And this got me thinking. One way B could prevent A from getting off a play is to keep lining up offsides. The clock would start on the ready. A would have to run at least :01 off the clock (to set their players). B could just keep giving up 5 yards until the clock ran out.

Of course we could invoke the unfair acts rule. But would rewarding a score be excessive?

MD Longhorn Fri Sep 16, 2011 10:07am

If you felt B did that on purpose, simply don't start the clock on the ready.

Regarding restarting after a conference, that even happened in the NFL once. Took 15 minutes, but the referees actually went back into the locker rooms and got the players out. All the offense (who was leading) had to do was snap it and down it, so it was all rather silly. Drew Pearson took the snap, in fact, as Roger Staubach was already in the shower.

mbyron Fri Sep 16, 2011 11:04am

Quote:

Originally Posted by Suudy (Post 787999)

2. How do you handle end game conferences? Say the ruling was incorrect. How does a coach call a conference after the game is over? How do you correct it?

The coach may request a conference before the officials leave the field. If the coach is right and persuades you that you ended the game before it was over, you can bring the teams back on the field and play the end of the game. If he's wrong or fails to persuade you, then you just leave.

You should not have allowed a conference during penalty enforcement. Get the coaches off the field; if they don't listen to you or refuse, 15 yards USC on the head coach.

Suudy Fri Sep 16, 2011 01:21pm

Quote:

Originally Posted by mbyron (Post 788017)
The coach may request a conference before the officials leave the field. If the coach is right and persuades you that you ended the game before it was over, you can bring the teams back on the field and play the end of the game. If he's wrong or fails to persuade you, then you just leave.

That's pretty much what we did. He didn't persuade us, so we just left. I was thinking of players shaking hands, chain crew wandering off, etc.

Quote:

Originally Posted by mbyron (Post 788017)
You should not have allowed a conference during penalty enforcement. Get the coaches off the field; if they don't listen to you or refuse, 15 yards USC on the head coach.

There were no coaches on the field. In fact, the coach called his players to the sidelines during the enforcement. He kept them there after the enforcement and after we started the clock. The wing warned him the clock would start at the ready. I guess he thought he'd let the clock run out while talking to his players thinking he'd get an untimed down.

Suudy Fri Sep 16, 2011 01:21pm

Quote:

Originally Posted by mbcrowder (Post 788010)
If you felt B did that on purpose, simply don't start the clock on the ready.

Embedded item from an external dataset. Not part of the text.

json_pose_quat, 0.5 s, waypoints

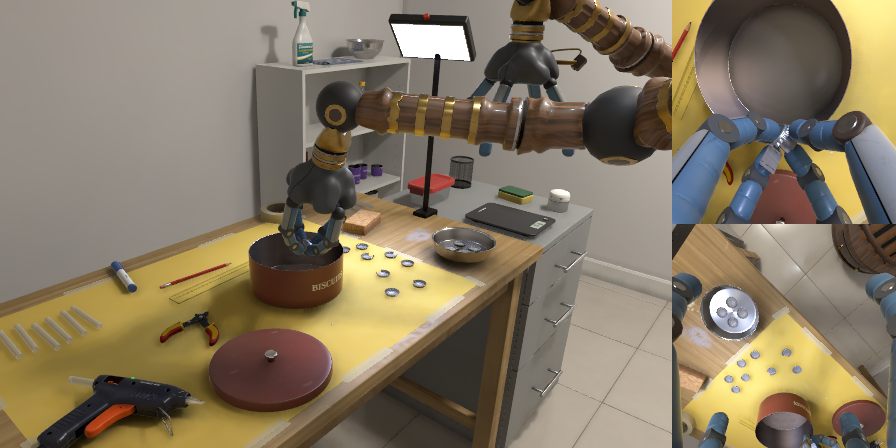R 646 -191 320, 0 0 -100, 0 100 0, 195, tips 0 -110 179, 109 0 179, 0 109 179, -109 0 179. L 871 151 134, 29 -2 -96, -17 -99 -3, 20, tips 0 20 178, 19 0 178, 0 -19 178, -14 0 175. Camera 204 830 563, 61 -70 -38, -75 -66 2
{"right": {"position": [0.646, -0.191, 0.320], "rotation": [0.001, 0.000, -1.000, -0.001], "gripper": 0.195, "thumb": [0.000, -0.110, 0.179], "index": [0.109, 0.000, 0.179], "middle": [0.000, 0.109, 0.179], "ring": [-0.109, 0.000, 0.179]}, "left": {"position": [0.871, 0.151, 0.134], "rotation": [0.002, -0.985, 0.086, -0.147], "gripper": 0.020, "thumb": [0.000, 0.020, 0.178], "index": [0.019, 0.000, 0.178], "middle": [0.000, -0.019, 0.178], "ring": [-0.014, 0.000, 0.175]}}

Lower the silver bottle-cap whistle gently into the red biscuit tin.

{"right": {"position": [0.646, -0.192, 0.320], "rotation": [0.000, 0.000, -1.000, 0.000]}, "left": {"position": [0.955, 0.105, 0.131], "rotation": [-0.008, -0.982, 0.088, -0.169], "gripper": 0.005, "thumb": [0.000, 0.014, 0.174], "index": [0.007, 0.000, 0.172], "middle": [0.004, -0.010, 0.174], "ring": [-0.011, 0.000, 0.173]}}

Ah! Good point. I like that approach.

Robert Goodman Fri Sep 16, 2011 03:12pm

Quote:

Originally Posted by Suudy (Post 787999)
1/10 from B's 40 with :08 left in the 4th. Clock starts on the ready. A trailing by a touchdown. A is out of timeouts and lines up to spike the ball. B lines up in the NZ, and the wing calls encroachment. The scoreboard had started the clock on the ready, and it was down to :06. After discussion, we told the scoreboard to put the clock back to :08. At this point, the A coach tells his players to come over to him. The wing on his side is telling him the clock will start on the ready.

So, we have 1/5 from B's 35, with :08 left in the 4th. The A coach has his players near him. We chop in the play and the clock starts. Time runs out. We call the game and start to walk off the field. The A coach is yelling that they get another down, since "the game cannot end on a defensive penalty."

So two questions.

1. I'm 99% certain that was the end of the game. We are NFHS, and the period is extended for any accepted foul _on the last timed down_. Now, the encroachment was not a timed down, so the period isn't extended. I would just like that last 1% certainty. We got this right?

We need to clarify the part I bold faced above. Was the player of B already offside when the neutral zone was established, or did B encroach after the RFP? If B was offside and hadn't returned to onside, yet the ball was made ready for team A which was hurrying, is that a dead ball foul, or a foul that occurs while the ball is being put in play? Should the ball have been made RFP under those circumstances?

Robert Goodman Fri Sep 16, 2011 03:16pm

Quote:

Originally Posted by Suudy (Post 788009)
And this got me thinking. One way B could prevent A from getting off a play is to keep lining up offsides. The clock would start on the ready. A would have to run at least :01 off the clock (to set their players). B could just keep giving up 5 yards until the clock ran out.

Of course we could invoke the unfair acts rule. But would awarding a score be excessive?

Excessive? I think you award a forfeit for delay of game!

Suudy Fri Sep 16, 2011 03:20pm

Quote:

Originally Posted by Robert Goodman (Post 788054)
We need to clarify the part I bold faced above. Was the player of B already offside when the neutral zone was established, or did B encroach after the RFP?

As I recall, they lined up offsides. It wasn't like they were rushing to try and get back on their side of the ball. The defensive tackle lined up in the NZ.

Quote:

Originally Posted by Robert Goodman (Post 788054)
If B was offside and hadn't returned to onside, yet the ball was made ready for team A which was hurrying, is that a dead ball foul, or a foul that occurs while the ball is being put in play? Should the ball have been made RFP under those circumstances?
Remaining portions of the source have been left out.